Inhoud
- Microscopische overblijfselen
- Vroege divergentie, oude lijnen
- Afdaling in diversiteit
- Interstitiële indringers
Welk type cellen zou zich tussen prokaryoten en eukaryoten eerst hebben ontwikkeld? Wetenschappers hebben geconcludeerd dat prokaryote levensvormen zijn voorafgegaan aan de meer complexe eukaryoten. Alle organismen op aarde zijn ingedeeld in twee basistypen. "Kary" betekent kern. "Pro" betekent "eerder" en prokaryoten hebben DNA in een vrij zwevende ring die niet is ingekapseld in een kern. "Eu" betekent "waar" en eukaryoten hebben DNA gerangschikt in chromosomen en ingekapseld in een kern. Fossiel bewijs geeft aan dat prokaryotische cellen eerst op aarde bestonden, vóór de komst van de eukaryoten.

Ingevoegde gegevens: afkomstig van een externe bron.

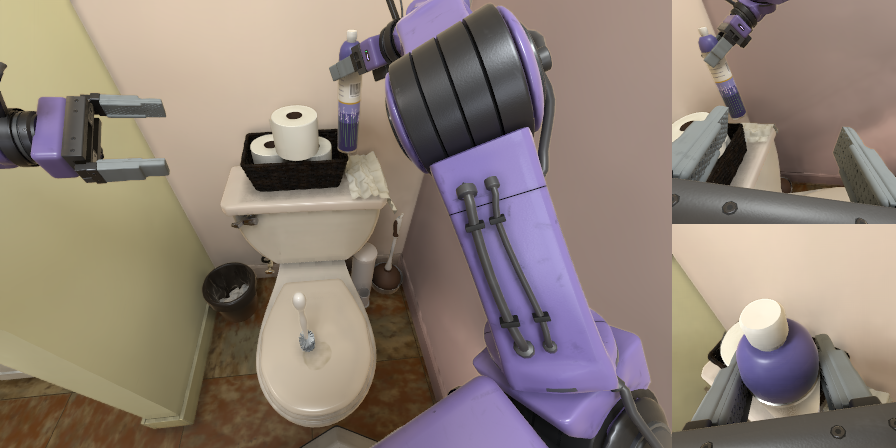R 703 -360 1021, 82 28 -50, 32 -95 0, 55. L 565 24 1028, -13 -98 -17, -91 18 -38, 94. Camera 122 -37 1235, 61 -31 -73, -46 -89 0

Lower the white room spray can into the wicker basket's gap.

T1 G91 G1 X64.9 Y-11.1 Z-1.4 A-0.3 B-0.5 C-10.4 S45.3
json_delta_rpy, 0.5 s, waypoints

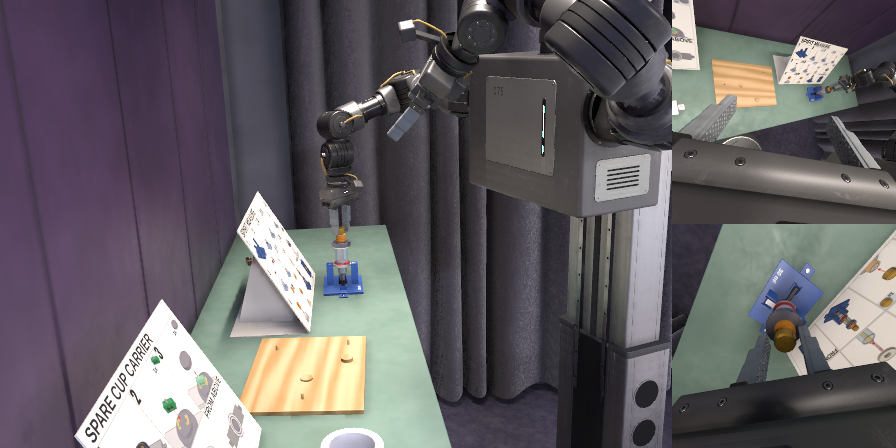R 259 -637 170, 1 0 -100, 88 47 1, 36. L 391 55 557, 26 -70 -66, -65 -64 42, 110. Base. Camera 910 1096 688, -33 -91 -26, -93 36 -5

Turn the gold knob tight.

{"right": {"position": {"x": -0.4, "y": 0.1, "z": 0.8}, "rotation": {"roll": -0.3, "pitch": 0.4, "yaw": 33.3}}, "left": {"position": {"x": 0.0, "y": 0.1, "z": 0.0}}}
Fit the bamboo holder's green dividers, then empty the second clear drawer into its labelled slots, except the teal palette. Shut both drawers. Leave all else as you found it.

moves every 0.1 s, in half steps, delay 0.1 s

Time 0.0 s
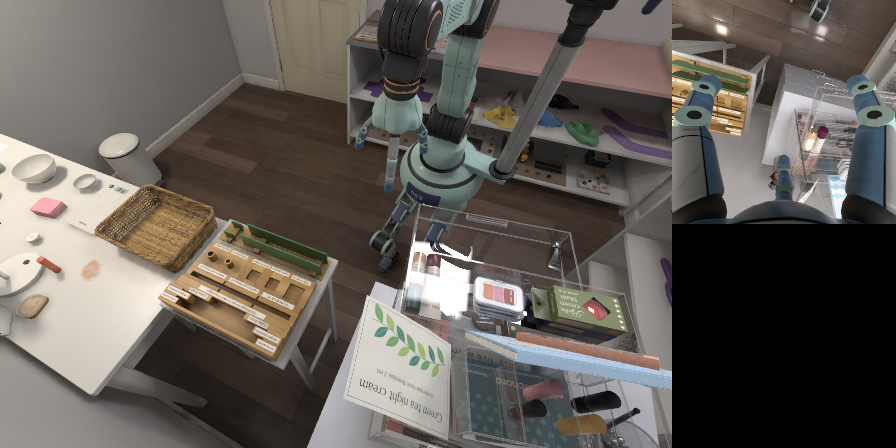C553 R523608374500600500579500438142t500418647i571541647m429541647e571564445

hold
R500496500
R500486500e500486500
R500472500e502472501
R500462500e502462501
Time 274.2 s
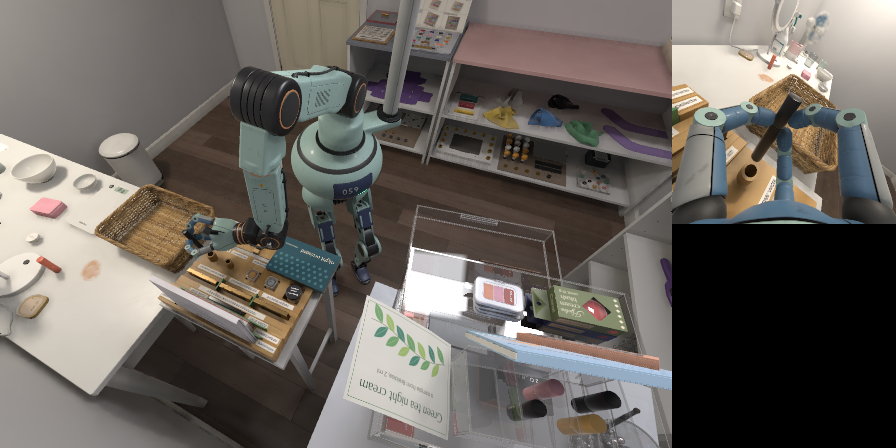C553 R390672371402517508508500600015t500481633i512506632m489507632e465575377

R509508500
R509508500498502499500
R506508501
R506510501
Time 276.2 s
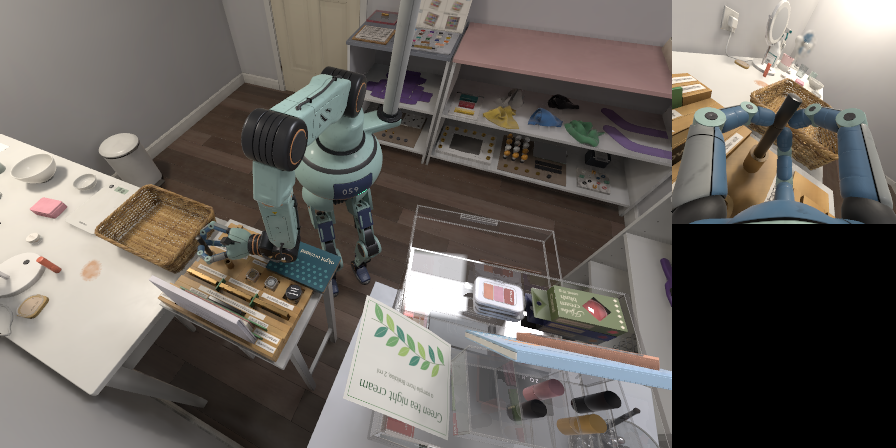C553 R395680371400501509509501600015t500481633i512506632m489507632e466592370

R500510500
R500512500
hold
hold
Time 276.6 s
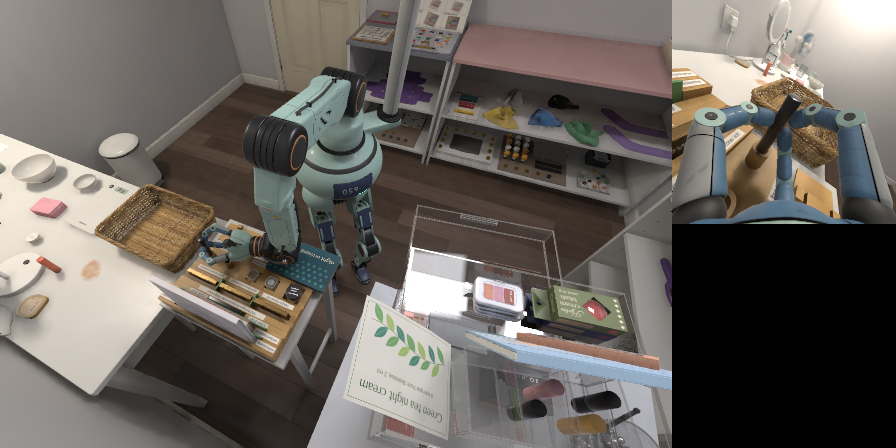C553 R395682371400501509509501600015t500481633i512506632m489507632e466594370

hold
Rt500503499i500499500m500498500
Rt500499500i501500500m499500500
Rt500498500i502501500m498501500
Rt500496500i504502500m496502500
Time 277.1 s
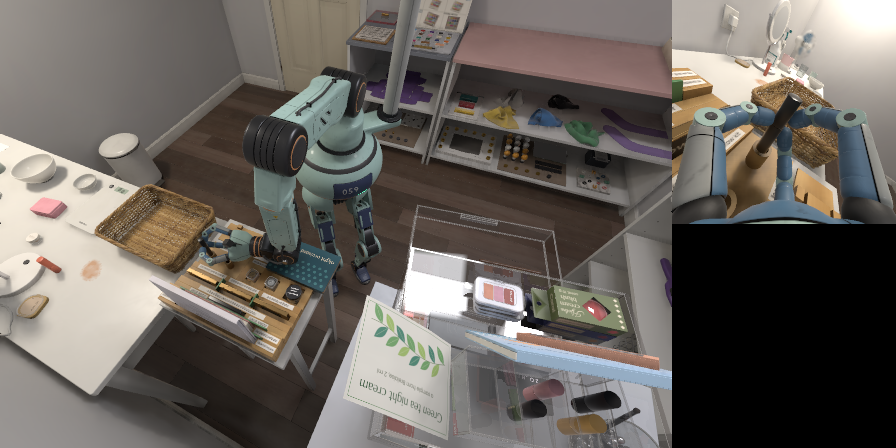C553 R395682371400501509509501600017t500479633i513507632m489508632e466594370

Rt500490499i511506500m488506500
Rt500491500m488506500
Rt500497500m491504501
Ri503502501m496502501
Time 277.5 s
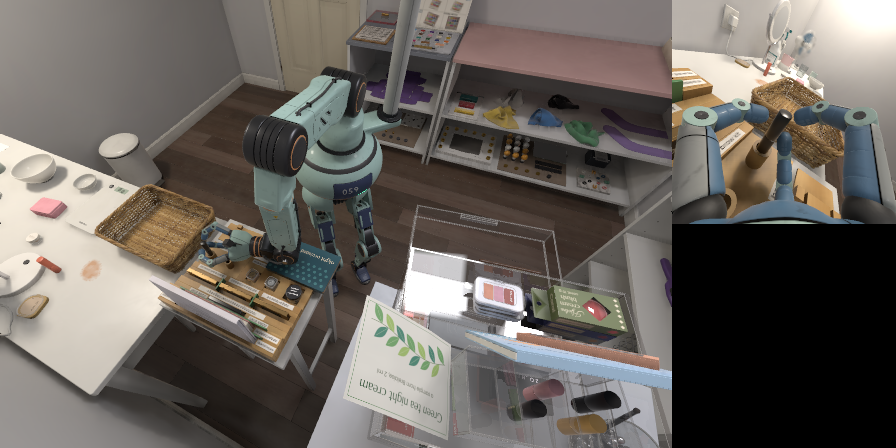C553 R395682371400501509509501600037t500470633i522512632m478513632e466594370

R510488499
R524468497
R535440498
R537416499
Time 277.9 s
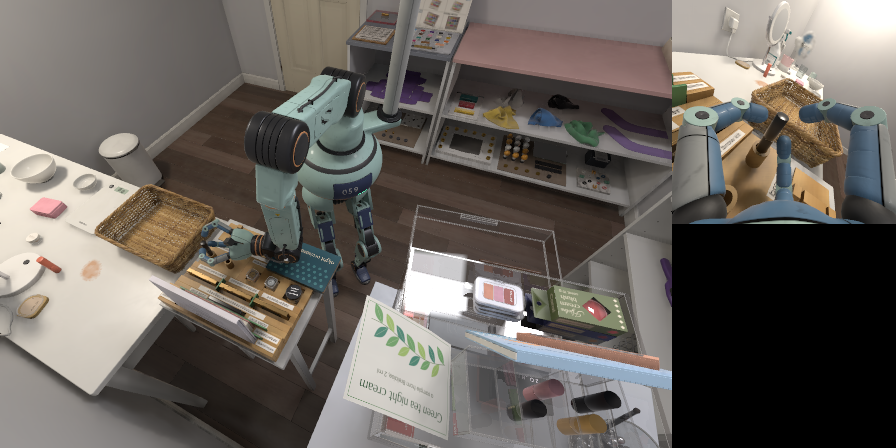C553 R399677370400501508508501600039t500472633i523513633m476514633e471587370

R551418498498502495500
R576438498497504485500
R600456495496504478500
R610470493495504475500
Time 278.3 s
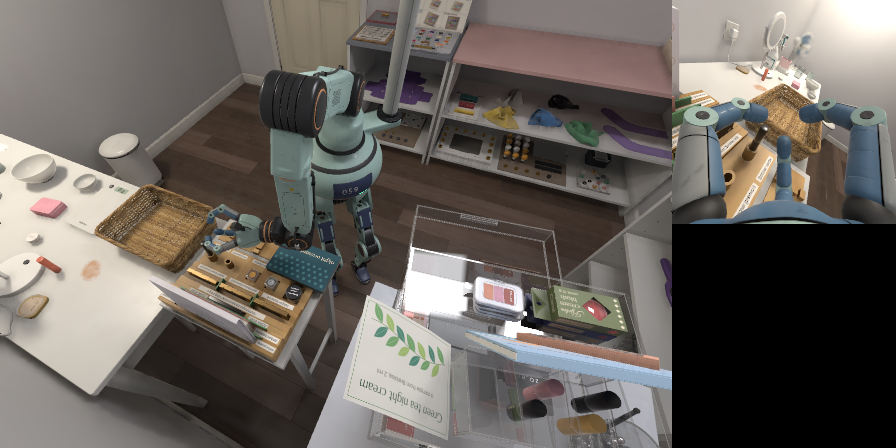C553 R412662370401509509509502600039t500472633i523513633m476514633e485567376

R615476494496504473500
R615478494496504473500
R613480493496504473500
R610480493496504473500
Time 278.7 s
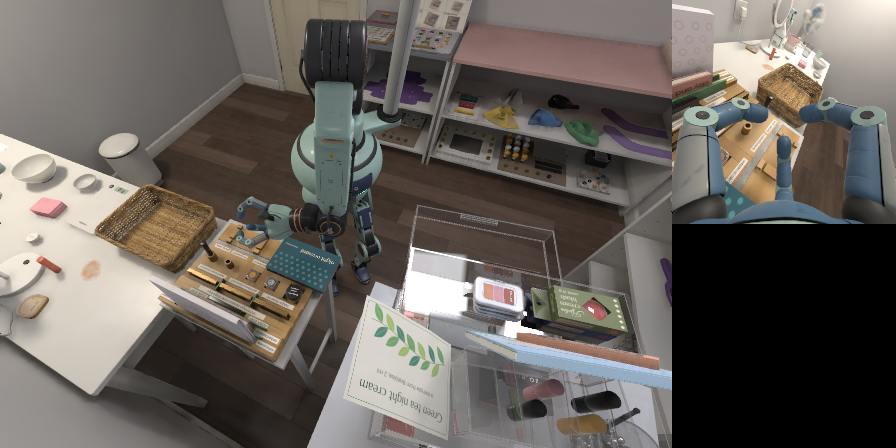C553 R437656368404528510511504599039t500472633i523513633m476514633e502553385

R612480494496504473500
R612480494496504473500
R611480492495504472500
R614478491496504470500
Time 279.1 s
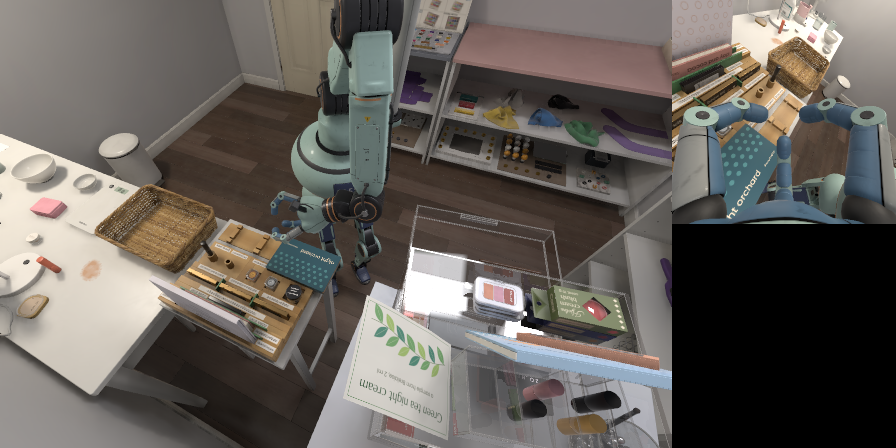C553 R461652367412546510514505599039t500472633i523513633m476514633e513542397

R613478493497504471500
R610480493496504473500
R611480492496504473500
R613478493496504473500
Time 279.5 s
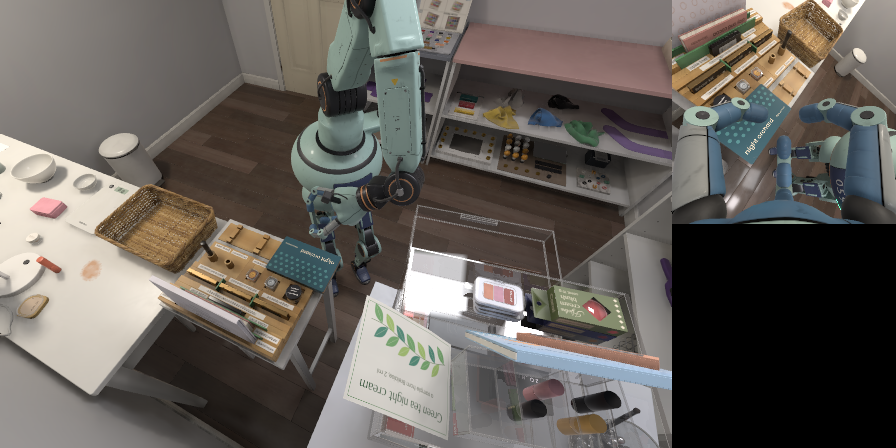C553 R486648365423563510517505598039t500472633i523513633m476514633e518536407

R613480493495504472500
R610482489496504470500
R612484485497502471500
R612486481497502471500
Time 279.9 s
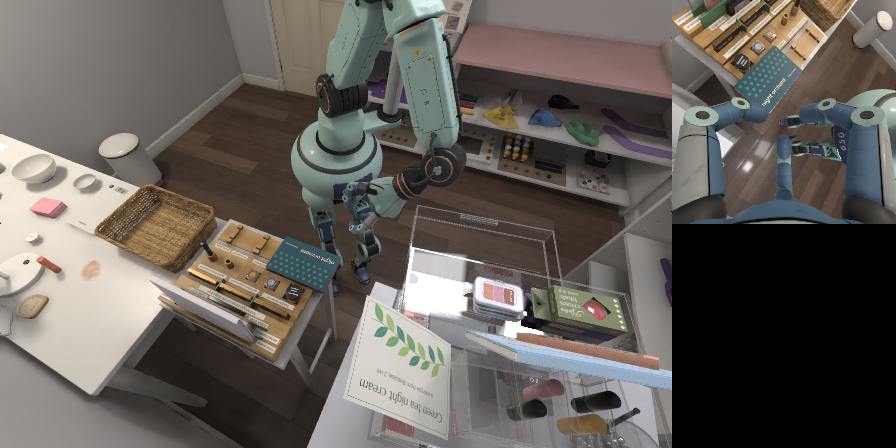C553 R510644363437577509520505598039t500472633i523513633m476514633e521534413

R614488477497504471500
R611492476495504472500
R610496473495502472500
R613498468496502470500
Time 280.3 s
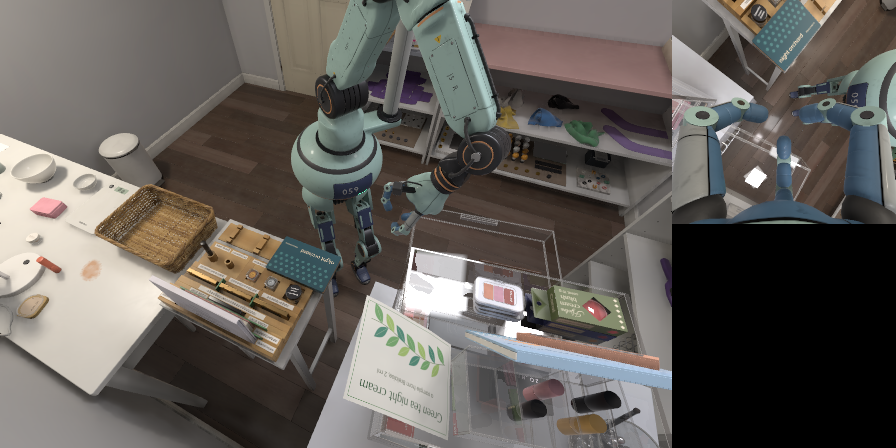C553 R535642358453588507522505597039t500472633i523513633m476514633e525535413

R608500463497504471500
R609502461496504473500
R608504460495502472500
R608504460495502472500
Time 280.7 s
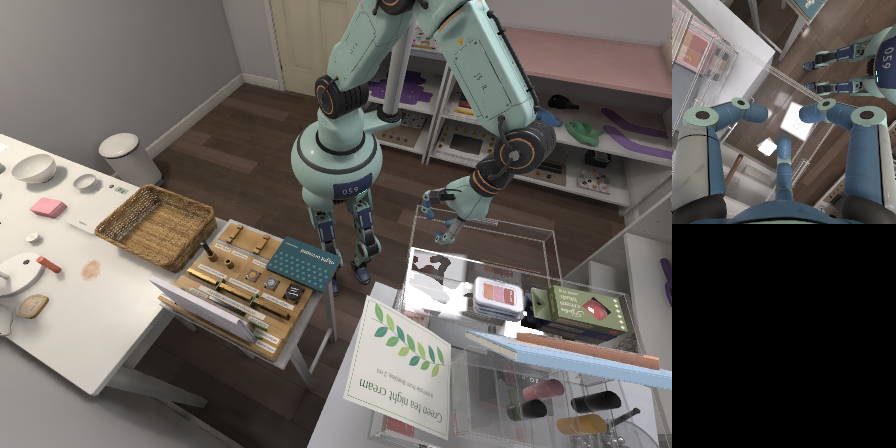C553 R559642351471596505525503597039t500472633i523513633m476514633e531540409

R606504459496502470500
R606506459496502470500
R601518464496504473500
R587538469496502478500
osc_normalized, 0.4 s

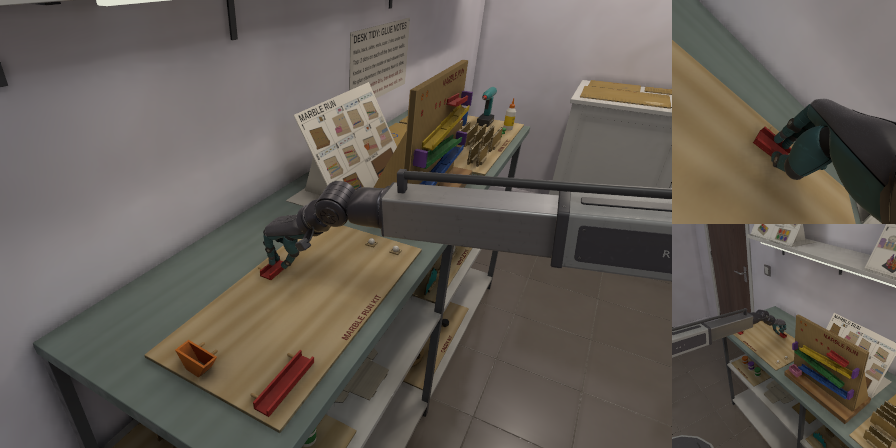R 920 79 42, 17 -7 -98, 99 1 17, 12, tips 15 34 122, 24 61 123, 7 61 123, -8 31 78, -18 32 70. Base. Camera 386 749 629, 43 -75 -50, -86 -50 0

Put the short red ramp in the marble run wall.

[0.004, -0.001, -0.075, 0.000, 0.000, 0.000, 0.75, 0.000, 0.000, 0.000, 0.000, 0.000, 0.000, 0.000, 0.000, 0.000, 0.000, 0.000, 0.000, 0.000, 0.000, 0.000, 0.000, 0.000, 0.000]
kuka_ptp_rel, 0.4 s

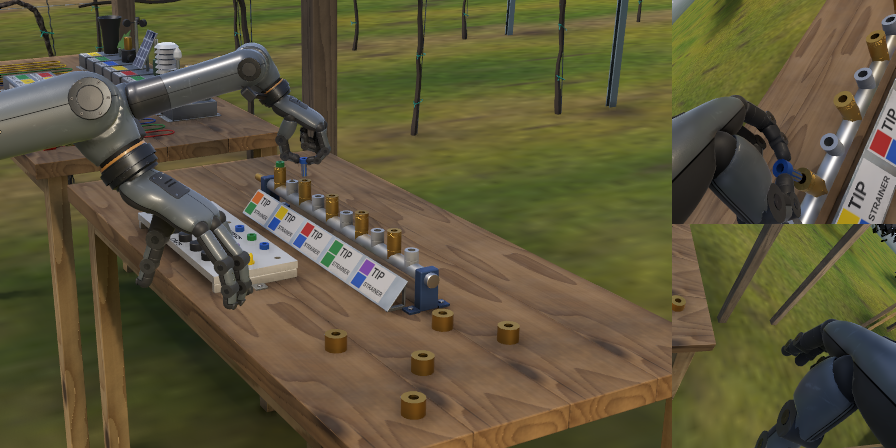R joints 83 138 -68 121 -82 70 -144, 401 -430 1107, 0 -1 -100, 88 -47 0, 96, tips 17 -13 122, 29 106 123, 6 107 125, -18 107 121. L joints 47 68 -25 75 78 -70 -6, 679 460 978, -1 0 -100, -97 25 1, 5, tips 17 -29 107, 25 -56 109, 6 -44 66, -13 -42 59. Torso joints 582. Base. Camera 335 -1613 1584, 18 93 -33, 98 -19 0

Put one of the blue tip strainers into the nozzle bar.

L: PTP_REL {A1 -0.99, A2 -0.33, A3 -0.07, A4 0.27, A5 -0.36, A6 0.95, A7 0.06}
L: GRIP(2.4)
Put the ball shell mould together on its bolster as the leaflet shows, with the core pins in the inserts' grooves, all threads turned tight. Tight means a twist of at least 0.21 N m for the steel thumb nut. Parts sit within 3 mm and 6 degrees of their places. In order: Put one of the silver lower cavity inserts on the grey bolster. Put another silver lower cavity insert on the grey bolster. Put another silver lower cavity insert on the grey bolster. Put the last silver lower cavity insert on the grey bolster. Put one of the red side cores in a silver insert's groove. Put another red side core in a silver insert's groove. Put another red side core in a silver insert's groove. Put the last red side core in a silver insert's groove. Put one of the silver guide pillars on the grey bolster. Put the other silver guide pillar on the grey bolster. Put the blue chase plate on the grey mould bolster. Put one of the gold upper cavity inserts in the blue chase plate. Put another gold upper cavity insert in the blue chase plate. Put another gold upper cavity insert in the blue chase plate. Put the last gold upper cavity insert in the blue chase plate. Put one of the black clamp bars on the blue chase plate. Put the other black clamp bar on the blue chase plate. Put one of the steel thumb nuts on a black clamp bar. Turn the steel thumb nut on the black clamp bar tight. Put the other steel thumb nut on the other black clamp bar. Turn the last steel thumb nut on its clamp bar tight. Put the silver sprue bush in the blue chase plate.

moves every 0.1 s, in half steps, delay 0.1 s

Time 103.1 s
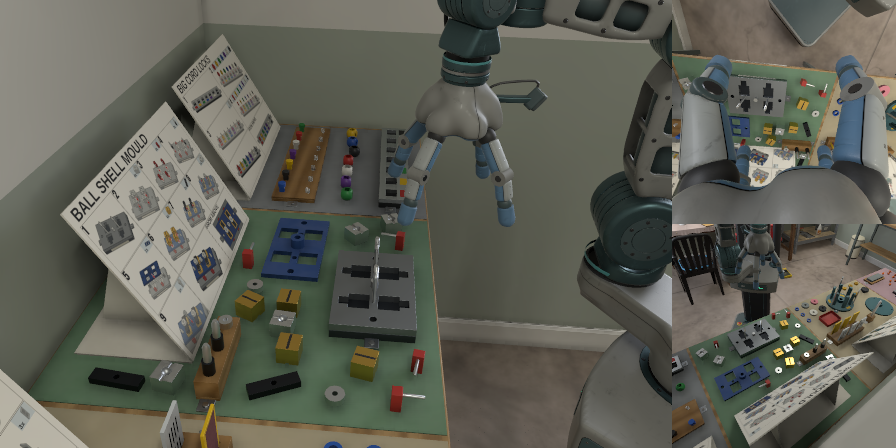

Microscopische overblijfselen
Als je aan fossielen denkt, denk je waarschijnlijk aan schelpen en botten, dus het zou je kunnen verbazen dat micro-organismen verantwoordelijk zijn voor een kwart tot de helft van alle fossielen die ooit door wetenschappers zijn beschreven. Hoewel ze geen skeletten hebben, hebben een paar groepen eencellige organismen harde porties of scheiden ze harde schelpen uit en verschijnen ze dus in het fossielenbestand. Dit record is de beste indicatie voor relatieve leeftijden van prokaryoten en eukaryoten. De oudste prokaryotische fossielen zijn 3,5 miljard jaar oud, terwijl de oudste eukaryoten relatieve nieuwkomers zijn, die voor het eerst slechts 1,5 miljard jaar geleden zijn gefossiliseerd.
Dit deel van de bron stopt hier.